In the wave example, no technology of any kind takes a role, while in the traffic example, vehicles affect the behavior of the system to a certain extent. In fact, changing the technology can have a dramatic impact on the behavior of the system: If the traffic consisted of trains instead of automobiles, your train might not slow down at all for a problem on a neighboring track. But regardless of whether it's made up of trains or automobiles, the system includes individual people making individual decisions based upon their personal point of view within the system, and emergent properties result, just as they do in a natural system with no people involved at all.

The enterprise as a complex system

Any human organization is, in fact, a complex system, including those unwieldy beasts we refer to as enterprises. Enterprises all have policies and managers and lines of control, but the overall behavior of the enterprise emerges from the individual behaviors of the participants in it. Furthermore, the emergent behaviors of corporations and governments may depend entirely on the people who belong to such enterprises, independent of technology. But when we do include technology in our enterprises, we can dramatically affect the emergent behavior of those systems, just as switching from cars to trains changes how traffic behaves.

. . . It's certainly true that some architects are too focused on the technology, leaving people out of the equation altogether . . .



So, what do you get when you take traffic and subtract the people? A parking lot! Without the people, what was a complex system is now little more than a collection of individual, traditional systems, namely the cars themselves. Each auto is a traditional system in the sense that the properties it exhibits are the properties its manufacturer designed into it. The best you can expect with TSE, after all, is to deliver a system that does what it's supposed to do.
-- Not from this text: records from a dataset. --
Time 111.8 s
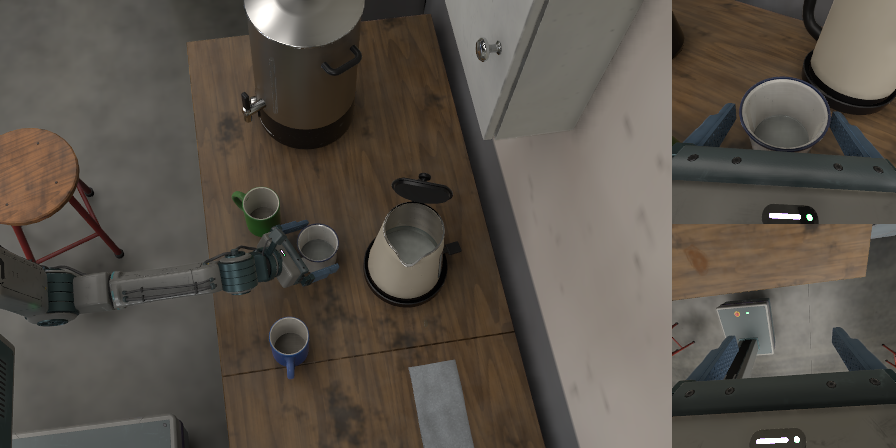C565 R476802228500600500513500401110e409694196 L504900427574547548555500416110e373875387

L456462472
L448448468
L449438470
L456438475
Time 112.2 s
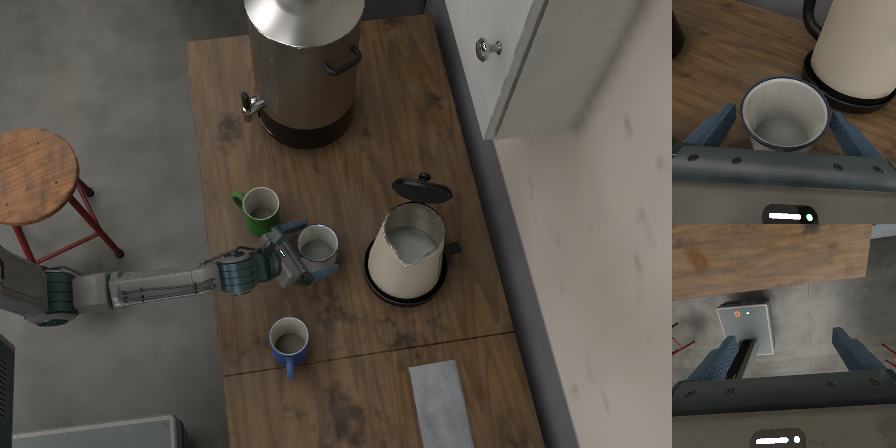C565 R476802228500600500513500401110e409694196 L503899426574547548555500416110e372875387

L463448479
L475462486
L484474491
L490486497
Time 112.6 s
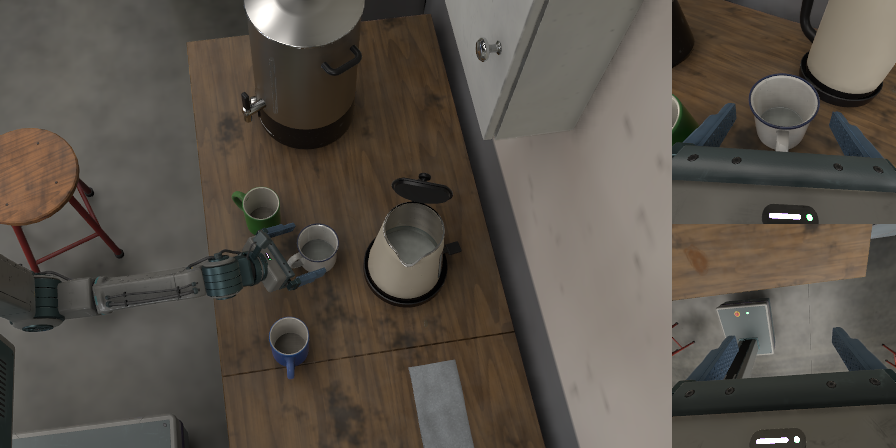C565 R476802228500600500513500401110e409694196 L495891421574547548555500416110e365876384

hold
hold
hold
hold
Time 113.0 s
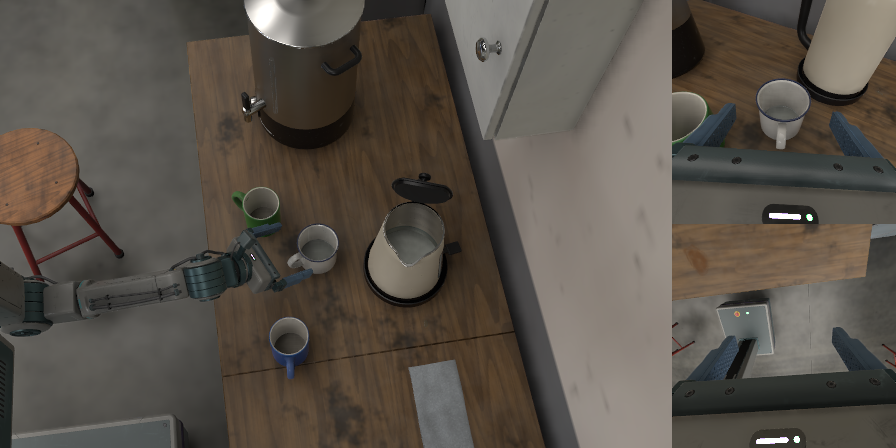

Too often in the enterprise, people confuse complex systems with collections of traditional systems, which is just as big a mistake as confusing a parking lot full of empty cars with a traffic jam. In fact, architects are often the first to make this mistake. Of course, it's certainly true that some architects are too focused on the technology, leaving people out of the equation altogether, but even for those architects who include people in the architecture, they often do so from a TSE perspective rather than a CSE approach. But no matter how hard you try, designing better steering wheels and leather seats and the like won't prevent traffic jams!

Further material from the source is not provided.